In July the UK Centre for Intelligent Design organised three webinars on the topic of design in virology.
Three distinguished presenters (Prof. Michael Behe, Dr Jonathan McLatchie, and Prof. Hugo van Woerden) with expertise in academic research, teaching, and public health gave fascinating insights into the molecular structure, biochemistry, and function of viruses, including Covid-19.
Their detailed diagrams of the structure and operation of viruses gave an overwhelming impression of design.
Intelligent Design proponents such as Dr Behe argue that the patterns of design in nature are not just ‘apparent’ (as critics argue) but real and intended.
The criteria for design involve not just complexity, but precise specification – a feature of the genetic material of all living things.
However, many scientists still resist the idea of design in nature. Such a stance is based on the unproveable philosophy of naturalism: a belief which excludes the possibility of supernatural causes and accepts natural processes alone.

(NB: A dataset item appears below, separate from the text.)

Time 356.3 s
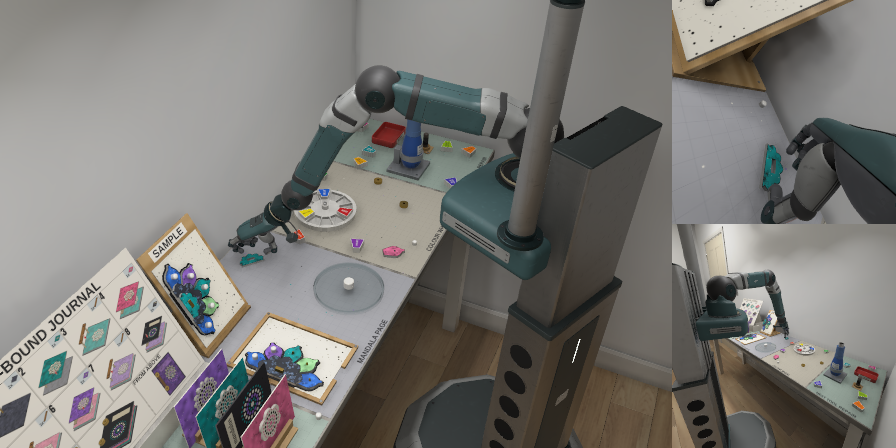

But there remains a troubling question. Why would a Designer allow viruses which kill?
Dr Behe offered two interesting responses. Firstly, viruses have positive functions in nature – controlling bacteria and stimulating immune systems, for example.
Secondly, some creatures can turn harmful – lions can attack and snakes can bite. These ‘undesirable’ features of some living things do not negate evidence of design. However, these considerations take us deep into philosophy and theology.
Perhaps C. S. Lewis’s profound comment is relevant: ‘God whispers to us in our pleasures, speaks in our conscience, but shouts in our pains: it is his megaphone to rouse a deaf world.’